[pre-ANN] CompressedBeliefMDPs.jl: Solve large POMDPs in POMDPs.jl!

Hello everyone!

I’m excited to announce CompressedBeliefMDPs.jl (docs on repo), an upcoming addition to the POMDPs.jl ecosystem. CompressedBeliefMDPs.jl provides a framework for solving large POMDPs through belief compression.

We are looking for suggestions, feature requests, and any other feedback people would like to share! We will be accepting feedback for around a week before we launch.

Current Features

  • Algorithms for fast belief sampling from POMDPs
  • Wrappers for compression and dimensionality reduction (ranging from variational auto-encoders to Isomap compression)
  • Support for continuous and discrete action + state space POMDPs
  • Extensible framework that supports custom base solvers, compressors, and samplers

Example Usage

using POMDPs, POMDPTools, POMDPModels
using CompressedBeliefMDPs

pomdp = BabyPOMDP()
compressor = PCACompressor(1)
updater = DiscreteUpdater(pomdp)
sampler = BeliefExpansionSampler(pomdp)
solver = CompressedBeliefSolver(
policy = solve(solver, pomdp)

What is belief compression?

This provides an informal introduction to belief compression if you are unfamiliar with POMDPs.

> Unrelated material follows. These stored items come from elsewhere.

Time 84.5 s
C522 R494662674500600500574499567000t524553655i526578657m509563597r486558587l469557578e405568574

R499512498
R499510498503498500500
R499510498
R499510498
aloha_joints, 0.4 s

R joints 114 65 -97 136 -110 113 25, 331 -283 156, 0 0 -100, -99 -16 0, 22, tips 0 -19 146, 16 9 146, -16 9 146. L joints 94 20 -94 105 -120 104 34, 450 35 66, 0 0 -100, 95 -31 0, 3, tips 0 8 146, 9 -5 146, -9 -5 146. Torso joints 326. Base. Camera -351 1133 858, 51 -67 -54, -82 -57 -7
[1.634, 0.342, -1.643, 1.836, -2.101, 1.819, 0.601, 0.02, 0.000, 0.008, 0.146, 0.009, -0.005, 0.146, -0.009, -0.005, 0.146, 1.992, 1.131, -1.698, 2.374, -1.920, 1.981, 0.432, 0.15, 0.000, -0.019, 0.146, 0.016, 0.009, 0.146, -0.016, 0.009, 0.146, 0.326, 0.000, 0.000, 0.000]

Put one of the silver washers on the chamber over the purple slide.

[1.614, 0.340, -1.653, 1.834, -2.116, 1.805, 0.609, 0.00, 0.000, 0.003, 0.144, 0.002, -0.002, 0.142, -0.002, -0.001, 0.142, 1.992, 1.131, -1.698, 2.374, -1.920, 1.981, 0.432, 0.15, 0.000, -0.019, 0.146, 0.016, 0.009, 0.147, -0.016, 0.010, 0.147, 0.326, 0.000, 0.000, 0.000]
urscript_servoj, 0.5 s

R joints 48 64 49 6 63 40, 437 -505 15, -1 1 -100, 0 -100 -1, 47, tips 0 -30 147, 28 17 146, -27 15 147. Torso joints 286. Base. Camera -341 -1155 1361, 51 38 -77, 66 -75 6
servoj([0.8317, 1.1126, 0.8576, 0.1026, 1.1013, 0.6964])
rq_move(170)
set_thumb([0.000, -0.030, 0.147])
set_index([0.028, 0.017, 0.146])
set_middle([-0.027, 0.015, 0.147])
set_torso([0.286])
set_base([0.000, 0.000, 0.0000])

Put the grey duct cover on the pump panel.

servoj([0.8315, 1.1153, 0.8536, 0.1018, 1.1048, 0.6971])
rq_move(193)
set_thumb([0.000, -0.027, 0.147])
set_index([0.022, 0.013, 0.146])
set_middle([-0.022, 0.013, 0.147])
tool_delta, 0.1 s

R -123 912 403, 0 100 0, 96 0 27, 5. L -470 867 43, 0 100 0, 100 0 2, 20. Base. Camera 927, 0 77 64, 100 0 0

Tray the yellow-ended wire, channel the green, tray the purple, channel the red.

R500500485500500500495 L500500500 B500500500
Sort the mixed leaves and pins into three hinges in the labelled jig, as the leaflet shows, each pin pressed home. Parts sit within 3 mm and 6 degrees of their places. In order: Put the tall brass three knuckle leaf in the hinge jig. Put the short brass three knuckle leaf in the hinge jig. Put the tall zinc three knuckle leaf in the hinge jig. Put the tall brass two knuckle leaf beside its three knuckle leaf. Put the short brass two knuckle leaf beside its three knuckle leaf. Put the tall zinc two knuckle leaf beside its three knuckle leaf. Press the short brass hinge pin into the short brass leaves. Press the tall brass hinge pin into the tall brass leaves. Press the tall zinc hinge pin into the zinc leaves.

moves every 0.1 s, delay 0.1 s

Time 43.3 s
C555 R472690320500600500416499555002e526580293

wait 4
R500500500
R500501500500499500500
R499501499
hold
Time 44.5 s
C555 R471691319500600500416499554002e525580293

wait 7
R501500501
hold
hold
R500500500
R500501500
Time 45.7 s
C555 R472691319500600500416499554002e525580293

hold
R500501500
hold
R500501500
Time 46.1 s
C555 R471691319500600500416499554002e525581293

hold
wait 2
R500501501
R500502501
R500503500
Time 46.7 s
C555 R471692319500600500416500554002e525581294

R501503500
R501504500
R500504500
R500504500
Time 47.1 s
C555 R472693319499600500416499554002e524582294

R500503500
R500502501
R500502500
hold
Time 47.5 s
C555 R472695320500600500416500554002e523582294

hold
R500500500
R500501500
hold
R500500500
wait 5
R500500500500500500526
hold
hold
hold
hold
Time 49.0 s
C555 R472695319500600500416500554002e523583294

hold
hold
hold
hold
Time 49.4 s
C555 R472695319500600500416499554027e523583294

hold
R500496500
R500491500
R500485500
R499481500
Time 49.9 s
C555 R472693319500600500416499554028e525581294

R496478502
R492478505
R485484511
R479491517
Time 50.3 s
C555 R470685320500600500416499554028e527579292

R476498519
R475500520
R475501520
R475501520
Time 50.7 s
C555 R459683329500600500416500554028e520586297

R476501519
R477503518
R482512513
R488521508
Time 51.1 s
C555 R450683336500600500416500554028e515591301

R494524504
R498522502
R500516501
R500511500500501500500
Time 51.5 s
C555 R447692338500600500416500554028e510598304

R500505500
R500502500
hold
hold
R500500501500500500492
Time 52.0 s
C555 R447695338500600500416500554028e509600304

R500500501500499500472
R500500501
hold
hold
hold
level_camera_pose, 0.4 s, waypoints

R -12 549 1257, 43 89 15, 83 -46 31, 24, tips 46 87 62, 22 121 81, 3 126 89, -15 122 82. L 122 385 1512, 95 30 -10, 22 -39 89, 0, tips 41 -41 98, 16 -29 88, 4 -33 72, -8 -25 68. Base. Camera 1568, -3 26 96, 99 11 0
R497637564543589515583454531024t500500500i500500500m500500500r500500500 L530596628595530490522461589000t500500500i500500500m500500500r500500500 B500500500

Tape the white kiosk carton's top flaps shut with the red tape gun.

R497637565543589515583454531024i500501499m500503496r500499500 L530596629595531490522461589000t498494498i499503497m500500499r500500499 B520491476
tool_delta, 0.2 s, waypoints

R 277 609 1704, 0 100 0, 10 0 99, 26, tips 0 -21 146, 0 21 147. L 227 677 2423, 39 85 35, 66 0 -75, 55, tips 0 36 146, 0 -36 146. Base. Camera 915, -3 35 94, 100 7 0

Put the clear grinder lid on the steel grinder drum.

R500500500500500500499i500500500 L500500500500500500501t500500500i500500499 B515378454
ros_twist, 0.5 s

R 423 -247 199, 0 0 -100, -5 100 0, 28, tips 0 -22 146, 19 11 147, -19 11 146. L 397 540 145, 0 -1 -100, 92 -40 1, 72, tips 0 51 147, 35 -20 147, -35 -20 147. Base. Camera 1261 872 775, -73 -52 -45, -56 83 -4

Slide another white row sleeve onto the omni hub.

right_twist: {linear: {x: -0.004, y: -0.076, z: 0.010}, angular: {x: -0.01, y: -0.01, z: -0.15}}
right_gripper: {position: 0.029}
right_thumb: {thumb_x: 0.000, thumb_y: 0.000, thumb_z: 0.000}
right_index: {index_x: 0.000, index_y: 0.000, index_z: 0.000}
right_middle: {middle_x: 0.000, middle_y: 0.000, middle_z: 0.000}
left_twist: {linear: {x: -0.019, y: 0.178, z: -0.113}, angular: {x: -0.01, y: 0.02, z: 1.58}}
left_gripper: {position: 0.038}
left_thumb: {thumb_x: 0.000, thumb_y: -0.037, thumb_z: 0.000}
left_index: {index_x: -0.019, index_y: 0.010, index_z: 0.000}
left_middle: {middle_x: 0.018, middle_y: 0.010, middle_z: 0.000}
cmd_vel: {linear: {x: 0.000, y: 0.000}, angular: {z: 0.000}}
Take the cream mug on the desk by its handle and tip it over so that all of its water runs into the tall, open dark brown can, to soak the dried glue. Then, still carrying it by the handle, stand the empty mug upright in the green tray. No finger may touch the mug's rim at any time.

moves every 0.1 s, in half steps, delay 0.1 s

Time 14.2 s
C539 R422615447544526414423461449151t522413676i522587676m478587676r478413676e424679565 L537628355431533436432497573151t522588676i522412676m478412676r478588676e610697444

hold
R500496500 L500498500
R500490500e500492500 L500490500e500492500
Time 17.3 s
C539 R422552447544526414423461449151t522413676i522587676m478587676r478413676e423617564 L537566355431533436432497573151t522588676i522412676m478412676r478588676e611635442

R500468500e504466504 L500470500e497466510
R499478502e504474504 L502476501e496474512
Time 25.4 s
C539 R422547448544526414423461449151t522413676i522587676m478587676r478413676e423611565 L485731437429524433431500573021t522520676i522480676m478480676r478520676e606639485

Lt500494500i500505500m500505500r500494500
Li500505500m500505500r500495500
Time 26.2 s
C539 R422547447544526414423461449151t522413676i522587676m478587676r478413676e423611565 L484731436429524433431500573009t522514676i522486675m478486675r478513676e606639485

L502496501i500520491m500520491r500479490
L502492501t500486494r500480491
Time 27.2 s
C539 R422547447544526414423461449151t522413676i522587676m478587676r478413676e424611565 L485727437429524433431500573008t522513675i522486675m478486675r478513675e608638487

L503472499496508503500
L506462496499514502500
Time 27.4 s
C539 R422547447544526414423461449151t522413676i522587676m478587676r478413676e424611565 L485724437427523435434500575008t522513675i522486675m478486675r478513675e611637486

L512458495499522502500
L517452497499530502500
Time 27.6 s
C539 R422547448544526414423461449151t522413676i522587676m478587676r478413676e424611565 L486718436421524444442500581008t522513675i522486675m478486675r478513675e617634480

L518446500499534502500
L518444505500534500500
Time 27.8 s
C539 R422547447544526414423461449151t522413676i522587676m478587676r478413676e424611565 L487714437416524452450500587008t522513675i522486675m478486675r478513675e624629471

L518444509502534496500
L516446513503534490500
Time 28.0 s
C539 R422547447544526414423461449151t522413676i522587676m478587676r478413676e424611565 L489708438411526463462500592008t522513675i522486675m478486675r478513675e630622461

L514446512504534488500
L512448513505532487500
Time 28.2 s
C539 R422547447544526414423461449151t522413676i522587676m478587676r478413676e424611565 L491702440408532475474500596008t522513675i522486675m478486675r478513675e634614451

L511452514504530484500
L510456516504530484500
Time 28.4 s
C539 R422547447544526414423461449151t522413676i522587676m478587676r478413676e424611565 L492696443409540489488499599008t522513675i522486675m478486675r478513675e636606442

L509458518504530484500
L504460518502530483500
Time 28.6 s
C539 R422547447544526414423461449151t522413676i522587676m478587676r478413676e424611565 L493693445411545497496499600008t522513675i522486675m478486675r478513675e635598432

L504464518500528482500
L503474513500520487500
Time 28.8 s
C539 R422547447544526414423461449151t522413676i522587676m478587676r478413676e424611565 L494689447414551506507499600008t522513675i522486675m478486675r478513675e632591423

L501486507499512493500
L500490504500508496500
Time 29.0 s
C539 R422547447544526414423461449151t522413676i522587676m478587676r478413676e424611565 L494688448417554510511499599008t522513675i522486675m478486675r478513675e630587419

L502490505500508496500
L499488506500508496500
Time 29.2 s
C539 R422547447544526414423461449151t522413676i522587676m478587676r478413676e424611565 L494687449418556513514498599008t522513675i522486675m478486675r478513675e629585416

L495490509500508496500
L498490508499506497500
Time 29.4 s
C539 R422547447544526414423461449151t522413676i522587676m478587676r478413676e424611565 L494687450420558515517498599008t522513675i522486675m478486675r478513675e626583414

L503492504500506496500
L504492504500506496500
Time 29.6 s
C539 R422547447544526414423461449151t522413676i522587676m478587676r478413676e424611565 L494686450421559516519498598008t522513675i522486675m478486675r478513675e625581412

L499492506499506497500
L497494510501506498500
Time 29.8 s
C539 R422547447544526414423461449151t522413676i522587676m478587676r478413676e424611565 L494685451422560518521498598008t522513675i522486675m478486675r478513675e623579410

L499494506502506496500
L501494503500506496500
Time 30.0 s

In RL and sequential decision-making, we deal with objects called partially observed Markov decision processes (POMDPs). This is just a fancy word for a sequence of states and actions that we have imperfect information over. For example, in poker, we have a set of actions (e.g., check, bet, call, raise) and a current state that we imperfectly observe (e.g., I don’t know what cards my opponents have).

Unfortunately, real-world problems are often much larger than poker (e.g., consider all the states and actions you might face while driving in NYC), so we have to devise techniques that make the enormity of the real world computationally tractable. One way to do this is with a technique called “belief compression.”

At the highest level, belief compression is just as its name implies: a compression of my beliefs. In the literature, belief is the word we use to describe a distribution over possible states. More intuitively, since I observe the world imperfectly, I don’t know the exact state I’m in for certain. Consider a rover on Mars, we only know its position through noisy sensor measurements that are beamed to Earth from millions of miles away: it’s unreasonable to assume that we know the rover’s exact position at any moment, but we do have some belief over where it’s likely to be.

Since real-world problems are large, we have to maintain belief over a potentially gargantuan number of states. Luckily, there are many real-world problems where belief is sparsely distributed or concentrated. Take the Mars rover example, while the rover could theoretically be anywhere on the surface of the planet, it is more likely to be close to where its sensors say it is (this example is, of course, an exaggeration; real POMDPs for mobile robot navigation would likely not maintain belief over an entire planet’s worth of positions). As another example, we could take stock prices. For non-volatile stocks, the price one second in the future is likely to be similar to the price it trades at now (this is the essence of martingales).

But what does all of this get at? The core idea of belief compression is this: because I am likely to have some information about what state I’m in, it’s inefficient to maintain belief about places I’m unlikely to be; if I can learn to more compactly represent my beliefs, then I can focus on planning from the most relevant belief-states.

Belief compression is thus a method for solving large POMDPs that concentrates computational power on a compressed representation of the belief space.